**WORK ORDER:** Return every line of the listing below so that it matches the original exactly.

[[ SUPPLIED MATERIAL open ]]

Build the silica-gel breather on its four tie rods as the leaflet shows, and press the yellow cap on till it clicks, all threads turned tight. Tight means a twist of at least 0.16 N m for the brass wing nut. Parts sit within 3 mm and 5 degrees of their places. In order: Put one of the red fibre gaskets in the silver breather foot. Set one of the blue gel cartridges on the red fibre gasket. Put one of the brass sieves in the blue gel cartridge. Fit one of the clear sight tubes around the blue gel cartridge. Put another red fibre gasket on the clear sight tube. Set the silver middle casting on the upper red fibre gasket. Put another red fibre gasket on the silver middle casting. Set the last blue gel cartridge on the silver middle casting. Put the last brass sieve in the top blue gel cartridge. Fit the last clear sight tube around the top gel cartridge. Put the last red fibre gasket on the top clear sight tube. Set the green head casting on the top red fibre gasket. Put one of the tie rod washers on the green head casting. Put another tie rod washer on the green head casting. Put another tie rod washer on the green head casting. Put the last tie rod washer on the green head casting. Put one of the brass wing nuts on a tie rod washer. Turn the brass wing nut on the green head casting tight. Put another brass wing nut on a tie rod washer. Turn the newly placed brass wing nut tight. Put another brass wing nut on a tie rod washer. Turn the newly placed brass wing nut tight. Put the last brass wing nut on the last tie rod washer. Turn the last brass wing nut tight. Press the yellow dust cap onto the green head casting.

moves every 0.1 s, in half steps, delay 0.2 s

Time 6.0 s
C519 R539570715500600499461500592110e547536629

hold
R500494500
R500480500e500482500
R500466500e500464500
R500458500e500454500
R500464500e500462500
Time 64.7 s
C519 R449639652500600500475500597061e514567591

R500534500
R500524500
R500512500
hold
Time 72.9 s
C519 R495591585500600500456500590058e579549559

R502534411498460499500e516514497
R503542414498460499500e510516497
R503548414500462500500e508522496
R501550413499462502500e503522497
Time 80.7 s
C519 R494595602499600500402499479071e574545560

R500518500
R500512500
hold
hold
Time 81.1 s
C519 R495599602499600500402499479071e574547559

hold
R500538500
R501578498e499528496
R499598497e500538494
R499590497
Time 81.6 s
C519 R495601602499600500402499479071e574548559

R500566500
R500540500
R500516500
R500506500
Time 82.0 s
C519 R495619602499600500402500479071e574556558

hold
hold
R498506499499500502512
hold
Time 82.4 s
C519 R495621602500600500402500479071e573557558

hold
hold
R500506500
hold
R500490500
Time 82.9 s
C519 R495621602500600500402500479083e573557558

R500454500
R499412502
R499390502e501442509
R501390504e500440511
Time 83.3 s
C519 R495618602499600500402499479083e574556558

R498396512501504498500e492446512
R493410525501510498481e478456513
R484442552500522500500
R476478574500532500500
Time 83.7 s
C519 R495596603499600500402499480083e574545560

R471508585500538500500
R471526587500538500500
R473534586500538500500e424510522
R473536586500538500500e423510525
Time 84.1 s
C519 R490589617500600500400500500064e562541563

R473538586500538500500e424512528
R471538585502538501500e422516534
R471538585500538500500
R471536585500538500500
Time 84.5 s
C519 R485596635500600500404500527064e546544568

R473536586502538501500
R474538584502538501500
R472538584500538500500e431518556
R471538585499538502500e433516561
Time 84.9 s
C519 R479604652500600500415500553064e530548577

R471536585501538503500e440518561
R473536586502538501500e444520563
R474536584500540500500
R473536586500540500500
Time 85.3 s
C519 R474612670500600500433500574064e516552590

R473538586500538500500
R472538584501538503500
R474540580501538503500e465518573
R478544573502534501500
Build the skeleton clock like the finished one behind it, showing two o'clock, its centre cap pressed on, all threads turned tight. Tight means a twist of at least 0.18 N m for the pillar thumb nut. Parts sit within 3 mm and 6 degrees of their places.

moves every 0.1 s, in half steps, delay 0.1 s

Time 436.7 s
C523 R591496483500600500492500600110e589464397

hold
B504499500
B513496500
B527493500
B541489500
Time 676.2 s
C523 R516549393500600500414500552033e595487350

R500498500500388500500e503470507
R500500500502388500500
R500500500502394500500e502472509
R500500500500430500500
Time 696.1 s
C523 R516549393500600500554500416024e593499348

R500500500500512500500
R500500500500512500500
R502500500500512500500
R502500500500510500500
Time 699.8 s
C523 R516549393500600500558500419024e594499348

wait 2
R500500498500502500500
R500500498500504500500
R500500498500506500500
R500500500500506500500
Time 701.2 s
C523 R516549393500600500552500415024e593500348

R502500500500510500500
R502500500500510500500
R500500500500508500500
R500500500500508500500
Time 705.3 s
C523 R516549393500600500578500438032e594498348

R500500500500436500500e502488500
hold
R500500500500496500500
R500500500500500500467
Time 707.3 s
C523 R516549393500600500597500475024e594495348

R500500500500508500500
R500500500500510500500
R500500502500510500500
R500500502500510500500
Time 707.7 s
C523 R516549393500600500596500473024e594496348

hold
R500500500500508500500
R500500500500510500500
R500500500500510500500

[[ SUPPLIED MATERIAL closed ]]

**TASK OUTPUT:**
Build the silica-gel breather on its four tie rods as the leaflet shows, and press the yellow cap on till it clicks, all threads turned tight. Tight means a twist of at least 0.16 N m for the brass wing nut. Parts sit within 3 mm and 5 degrees of their places. In order: Put one of the red fibre gaskets in the silver breather foot. Set one of the blue gel cartridges on the red fibre gasket. Put one of the brass sieves in the blue gel cartridge. Fit one of the clear sight tubes around the blue gel cartridge. Put another red fibre gasket on the clear sight tube. Set the silver middle casting on the upper red fibre gasket. Put another red fibre gasket on the silver middle casting. Set the last blue gel cartridge on the silver middle casting. Put the last brass sieve in the top blue gel cartridge. Fit the last clear sight tube around the top gel cartridge. Put the last red fibre gasket on the top clear sight tube. Set the green head casting on the top red fibre gasket. Put one of the tie rod washers on the green head casting. Put another tie rod washer on the green head casting. Put another tie rod washer on the green head casting. Put the last tie rod washer on the green head casting. Put one of the brass wing nuts on a tie rod washer. Turn the brass wing nut on the green head casting tight. Put another brass wing nut on a tie rod washer. Turn the newly placed brass wing nut tight. Put another brass wing nut on a tie rod washer. Turn the newly placed brass wing nut tight. Put the last brass wing nut on the last tie rod washer. Turn the last brass wing nut tight. Press the yellow dust cap onto the green head casting.

moves every 0.1 s, in half steps, delay 0.2 s

Time 6.0 s
C519 R539570715500600499461500592110e547536629

hold
R500494500
R500480500e500482500
R500466500e500464500
R500458500e500454500
R500464500e500462500
Time 64.7 s
C519 R449639652500600500475500597061e514567591

R500534500
R500524500
R500512500
hold
Time 72.9 s
C519 R495591585500600500456500590058e579549559

R502534411498460499500e516514497
R503542414498460499500e510516497
R503548414500462500500e508522496
R501550413499462502500e503522497
Time 80.7 s
C519 R494595602499600500402499479071e574545560

R500518500
R500512500
hold
hold
Time 81.1 s
C519 R495599602499600500402499479071e574547559

hold
R500538500
R501578498e499528496
R499598497e500538494
R499590497
Time 81.6 s
C519 R495601602499600500402499479071e574548559

R500566500
R500540500
R500516500
R500506500
Time 82.0 s
C519 R495619602499600500402500479071e574556558

hold
hold
R498506499499500502512
hold
Time 82.4 s
C519 R495621602500600500402500479071e573557558

hold
hold
R500506500
hold
R500490500
Time 82.9 s
C519 R495621602500600500402500479083e573557558

R500454500
R499412502
R499390502e501442509
R501390504e500440511
Time 83.3 s
C519 R495618602499600500402499479083e574556558

R498396512501504498500e492446512
R493410525501510498481e478456513
R484442552500522500500
R476478574500532500500
Time 83.7 s
C519 R495596603499600500402499480083e574545560

R471508585500538500500
R471526587500538500500
R473534586500538500500e424510522
R473536586500538500500e423510525
Time 84.1 s
C519 R490589617500600500400500500064e562541563

R473538586500538500500e424512528
R471538585502538501500e422516534
R471538585500538500500
R471536585500538500500
Time 84.5 s
C519 R485596635500600500404500527064e546544568

R473536586502538501500
R474538584502538501500
R472538584500538500500e431518556
R471538585499538502500e433516561
Time 84.9 s
C519 R479604652500600500415500553064e530548577

R471536585501538503500e440518561
R473536586502538501500e444520563
R474536584500540500500
R473536586500540500500
Time 85.3 s
C519 R474612670500600500433500574064e516552590

R473538586500538500500
R472538584501538503500
R474540580501538503500e465518573
R478544573502534501500
Build the skeleton clock like the finished one behind it, showing two o'clock, its centre cap pressed on, all threads turned tight. Tight means a twist of at least 0.18 N m for the pillar thumb nut. Parts sit within 3 mm and 6 degrees of their places.

moves every 0.1 s, in half steps, delay 0.1 s

Time 436.7 s
C523 R591496483500600500492500600110e589464397

hold
B504499500
B513496500
B527493500
B541489500
Time 676.2 s
C523 R516549393500600500414500552033e595487350

R500498500500388500500e503470507
R500500500502388500500
R500500500502394500500e502472509
R500500500500430500500
Time 696.1 s
C523 R516549393500600500554500416024e593499348

R500500500500512500500
R500500500500512500500
R502500500500512500500
R502500500500510500500
Time 699.8 s
C523 R516549393500600500558500419024e594499348

wait 2
R500500498500502500500
R500500498500504500500
R500500498500506500500
R500500500500506500500
Time 701.2 s
C523 R516549393500600500552500415024e593500348

R502500500500510500500
R502500500500510500500
R500500500500508500500
R500500500500508500500
Time 705.3 s
C523 R516549393500600500578500438032e594498348

R500500500500436500500e502488500
hold
R500500500500496500500
R500500500500500500467
Time 707.3 s
C523 R516549393500600500597500475024e594495348

R500500500500508500500
R500500500500510500500
R500500502500510500500
R500500502500510500500
Time 707.7 s
C523 R516549393500600500596500473024e594496348

hold
R500500500500508500500
R500500500500510500500
R500500500500510500500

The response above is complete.